Café con Morfeo


Morfeo vino silenciosamente, como de costumbre, y tocó suavemente la puerta. Abrí y lo invité a pasar. Las leyes de la hospitalidad indicaban que lo recibiera bien; así que a falta de vino (Baco me ayudó a terminarlo en su última visita), le invité una tacita de café, negro y sin azúcar, como la tinta y el buen gusto lo requieren. Sentados, él a la cabecera de mi cama y yo a los pies de la misma, conversamos de amores, música y poesía; eludiendo constantemente un tema que en su mundo carece de importancia: mundo y realidad.
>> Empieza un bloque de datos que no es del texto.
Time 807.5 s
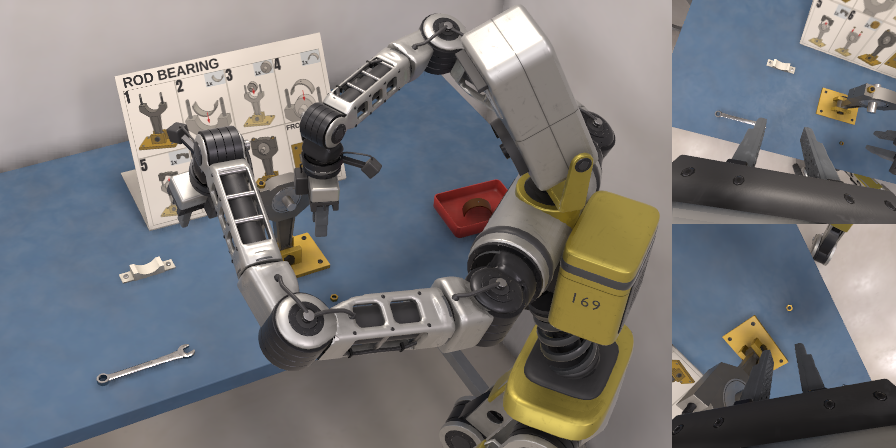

Conversamos mientras bebíamos el café. Al terminar la esencia negra de la taza, serví otro par y seguimos conversando. Los pasos del día desfilaron frente a nosotros mientras disfrutamos del néctar oscuro y el silencio claro. Las cansadas pisadas del reloj pasaban lejanas, despreocupadas de nuestra aromática tertulia. Varias veces vi el brazo transparente de Morfeo extender la taza vacía hacia mí y cada una de ellas, se la devolví llena. El hilo de la conversación no era cortado en ningún momento.

Nunca me di cuenta cómo, pero de pronto Morfeo se había ido, así, sin una seña ni despedida, y en su lugar se erguía un sol viejo y flagelante. Nunca llegué a entender bien tampoco qué dije que pudiera malquistarme con él, pues no volví a saber de su existencia, ni supo el café igual.